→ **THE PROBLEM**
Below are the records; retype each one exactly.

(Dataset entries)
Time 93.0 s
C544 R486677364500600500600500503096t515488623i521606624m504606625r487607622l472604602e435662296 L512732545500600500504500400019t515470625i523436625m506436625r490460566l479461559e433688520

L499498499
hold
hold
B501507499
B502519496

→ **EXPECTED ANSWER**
Time 93.0 s
C544 R486677364500600500600500503096t515488623i521606624m504606625r487607622l472604602e435662296 L512732545500600500504500400019t515470625i523436625m506436625r490460566l479461559e433688520

L499498499
hold
hold
B501507499
B502519496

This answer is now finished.